Figure 1B shows the gas yield at different temperatures. The amount of gas produced increased as the temperature increased for both samples. This phenomenon was due to the increase in deoxygenation, which results in the production of CO and CO2, and cracking reactions, which are responsible for the production of light hydrocarbon gases such as methane, with rising temperatures. Figure 1C shows the solid residues that were collected in pyrolysis of oleic acid and the organic phase from hydrolyzed biosolids at different temperatures. At all temperatures, the solid residues produced from pyrolysis of the organic fraction from biosolids hydrolysates were significantly higher than those obtained from pyrolysis of oleic acid. The high amounts of residue could likely be attributed to the presence of substances that were not soluble in pentane. These substances are generally high molecular weight aromatic compounds that are formed as a result of polymerization of monoaromatic compounds (Asomaning et al. 2014a; Jenab et al. 2014; Maher and Bressler 2007). Xia et al. (2019) showed that the organic fraction from hydrolysis of biosolids contained a significant amount of oxygen-free hydrocarbons including aromatic compounds in addition to the free fatty acids. Thus, the presence of the aromatic compounds in the organic fraction from hydrolysis of biosolids could accelerate the formation of polyaromatic hydrocarbons and hence the amount of solids. In addition, Xia et al. (2019) reported the presence of compounds with molecular weights comparable with diacylglycerols. These would be expected to further impact the amount of solids formed during the pyrolysis of the organic fraction from biosolids hydrolysis through dimerization, oligomerization, and polymerization. Furthermore, the chromatogram derived from the liquid product generated through pyrolysis of the organic fraction obtained from hydrolysis of biosolids demonstrates the presence of substances with high molecular weight (retention time higher than 20 min) whereas in those obtained using oleic acid, there is the absence of any appreciable amounts of compounds besides the C18:0 peak.

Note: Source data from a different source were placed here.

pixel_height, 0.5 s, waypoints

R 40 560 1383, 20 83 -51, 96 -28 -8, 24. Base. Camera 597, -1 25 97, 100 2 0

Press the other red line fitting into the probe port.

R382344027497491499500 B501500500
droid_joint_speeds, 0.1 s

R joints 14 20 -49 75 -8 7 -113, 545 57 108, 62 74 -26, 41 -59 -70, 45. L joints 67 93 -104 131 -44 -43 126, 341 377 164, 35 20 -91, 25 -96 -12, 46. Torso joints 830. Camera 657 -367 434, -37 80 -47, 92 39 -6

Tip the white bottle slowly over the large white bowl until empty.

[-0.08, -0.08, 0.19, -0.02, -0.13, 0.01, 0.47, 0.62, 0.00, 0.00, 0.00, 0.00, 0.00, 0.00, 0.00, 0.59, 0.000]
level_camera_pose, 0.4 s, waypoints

When the temperature was increased to 450 °C, the solid residues from the organic fraction of hydrolyzed biosolids did not significantly change, whereas the solid residues from pyrolysis of oleic acid increased. This increase in solid residues from pyrolysis of oleic acid at 450 °C is in agreement with previously reported non-catalytic oleic acid pyrolysis, which is often attributed to the polymerization of aromatic compounds at this temperature (Asomaning et al. 2014a; Jenab et al. 2014; Maher and Bressler 2007); these reactions may cause an increase in residues.

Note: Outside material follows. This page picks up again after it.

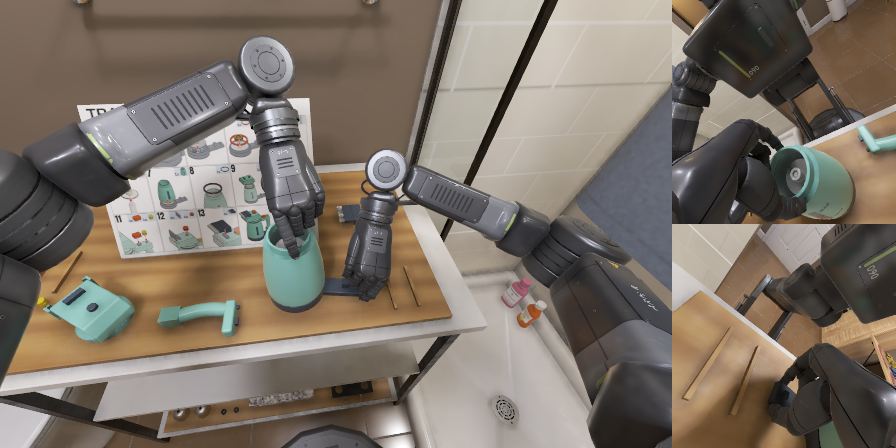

Liquid fraction composition

To evaluate the pyrolysis of the organic phase of hydrolyzed biosolids, the GC-MS chromatogram of the liquid product obtained through pyrolysis at 410 °C was compared with that obtained from pyrolysis of oleic acid under the same condition (Fig. 2). As seen in this figure, alkanes ranging from C7 to C18 hydrocarbons were detected in the liquid products. A similar observation was also made in the liquid pyrolysis products at 430 and 450 °C. It is important to note that the compounds reported here have molecular weights that are higher than n-hexane because the peaks for equal or smaller molecular weight compounds could not be analyzed due to solvent peak overlap. The product distribution of oleic acid pyrolysis obtained in this study was in agreement with that reported by Asomaning et al. (2014a) and showed that the main products were n-alkanes that are likely compatible with existing petroleum-derived fuels.

Fig. 2
figure 2

Identification of peaks in GC-MS chromatograms derived from the liquid product obtained following pyrolysis at 410 °C using the organic phase extracted from hydrolyzed biosolids (A) or oleic acid, a model fatty acid (B)

A quick comparison between the two chromatograms in Fig. 2 revealed that a similar profile of n-alkanes was generated for both samples. However, they differed in the amounts of other compounds such as fatty acids. In fact, it appeared that the liquid product obtained from pyrolysis of the organic phase of biosolids hydrolysates had a smaller number of fatty acids identified. A quantitative analysis will be presented below, but it is worth mentioning that the presence of fatty acids in the pyrolysis product is undesirable for its application in transportation fuels. Fatty acids increase the viscosity of fuel and cause increased engine deposits (Knothe 2009). Furthermore, fatty acids are difficult to remove during distillation as some fatty acid boiling points are similar to the boiling points of desirable hydrocarbons necessitating additional removal steps. Therefore, it is of great importance that the product would be ideally free of any fatty acids or at least contain a minimal amount. In addition to fatty acids, the product seemed to differ with regard to the quantities of the aromatics toluene and xylene formed. The pyrolysis of the organic phase extracted from hydrolyzed biosolids resulted in significantly greater amounts of total aromatics as compared with that obtained from oleic acid pyrolysis.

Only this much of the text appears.